Tech

20120809

What about Service Guardian on Coherence

Service Guardian is basically a stuck thread watch dog for Coherence cluster, which consist in sent heartbeats from owned created  Coherence's thread; In case a thread from a specific node fails to respond the heartbeat some time-out flags are triggers, for corrective action to be taken.

The time-out recoveries works like:

Soft time-out _ Coh. attempts to interrupt the thread before the Hard time-out is reached. If successful normal Processing resumes.


<Error> (thread=DistributedCache, member=1): Attempting recovery (due to soft
timeout) of Daemon{Thread="Thread[WriteBehindThread:CacheStoreWrapper(com.
tangosol.examples.rwbm.TimeoutTest),5,WriteBehindThread:CacheStoreWrapper(com.
tangosol.examples.rwbm.TimeoutTest)]", State=Running}


Possible some network delay or latency.305000 milliseconds is the default value, and there is no action required, unless you frequently see this log output. Which means that you might need watch your network traffic and do some tuning. Also you may change the default value to better fit your necessities.

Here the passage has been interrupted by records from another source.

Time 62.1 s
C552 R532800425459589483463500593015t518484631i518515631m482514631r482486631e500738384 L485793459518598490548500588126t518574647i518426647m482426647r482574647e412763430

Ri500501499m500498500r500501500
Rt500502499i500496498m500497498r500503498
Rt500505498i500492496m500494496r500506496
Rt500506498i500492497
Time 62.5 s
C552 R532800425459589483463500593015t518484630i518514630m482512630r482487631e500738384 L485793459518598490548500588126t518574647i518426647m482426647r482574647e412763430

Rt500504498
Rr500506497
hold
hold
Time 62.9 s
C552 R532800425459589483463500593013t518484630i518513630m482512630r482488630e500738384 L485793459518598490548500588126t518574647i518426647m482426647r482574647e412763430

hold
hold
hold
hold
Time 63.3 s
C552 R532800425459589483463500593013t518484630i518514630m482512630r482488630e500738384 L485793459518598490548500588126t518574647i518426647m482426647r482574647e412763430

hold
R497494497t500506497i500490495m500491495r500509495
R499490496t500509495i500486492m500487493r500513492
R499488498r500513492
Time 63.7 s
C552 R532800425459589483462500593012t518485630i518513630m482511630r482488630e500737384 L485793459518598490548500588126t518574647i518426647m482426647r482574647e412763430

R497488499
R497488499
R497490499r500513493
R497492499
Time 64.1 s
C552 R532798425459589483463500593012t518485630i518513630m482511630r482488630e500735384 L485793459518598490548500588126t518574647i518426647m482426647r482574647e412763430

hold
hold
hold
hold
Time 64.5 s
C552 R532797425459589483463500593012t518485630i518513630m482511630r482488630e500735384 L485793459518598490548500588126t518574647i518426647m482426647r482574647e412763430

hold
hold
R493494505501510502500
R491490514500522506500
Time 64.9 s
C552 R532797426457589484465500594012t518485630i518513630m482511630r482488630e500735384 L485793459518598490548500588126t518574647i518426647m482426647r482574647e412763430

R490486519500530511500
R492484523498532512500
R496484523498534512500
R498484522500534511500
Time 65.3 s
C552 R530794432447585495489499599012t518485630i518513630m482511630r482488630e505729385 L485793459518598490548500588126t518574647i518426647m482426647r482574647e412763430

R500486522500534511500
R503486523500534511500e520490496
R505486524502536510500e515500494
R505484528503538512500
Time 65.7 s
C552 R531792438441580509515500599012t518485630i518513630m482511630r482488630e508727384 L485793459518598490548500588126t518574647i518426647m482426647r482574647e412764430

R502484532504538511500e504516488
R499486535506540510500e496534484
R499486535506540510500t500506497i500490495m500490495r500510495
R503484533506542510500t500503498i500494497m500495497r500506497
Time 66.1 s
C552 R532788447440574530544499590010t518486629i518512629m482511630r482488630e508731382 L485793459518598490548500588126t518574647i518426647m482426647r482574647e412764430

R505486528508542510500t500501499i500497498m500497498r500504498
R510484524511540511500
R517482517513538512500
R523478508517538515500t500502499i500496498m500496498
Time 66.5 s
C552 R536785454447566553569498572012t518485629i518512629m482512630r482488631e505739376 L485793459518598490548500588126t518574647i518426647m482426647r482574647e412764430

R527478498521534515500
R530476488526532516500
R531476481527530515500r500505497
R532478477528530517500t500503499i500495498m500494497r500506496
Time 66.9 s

Hard Time-out _ after the set timing, this case the default 305000 milliseconds is reached Coh. now tries to stop the thread. 


<Error> (thread=DistributedCache, member=1): Terminating guarded execution (due 
to hard timeout) of Daemon{Thread="Thread[WriteBehindThread:CacheStoreWrapper
(com.tangosol.examples.rwbm.TimeoutTest),5,WriteBehindThread:CacheStoreWrapper
(com.tangosol.examples.rwbm.TimeoutTest)]", State=Running}

The Coh. thread is not behaving as expected, possible doing some investigation by thread dumps might help identify the issue. But first you need to identify which node in which should take thread dumps. From the log above it gives you hints like "thread=DistributedCache, member=1", the thread is DetributedCache and the member is 1.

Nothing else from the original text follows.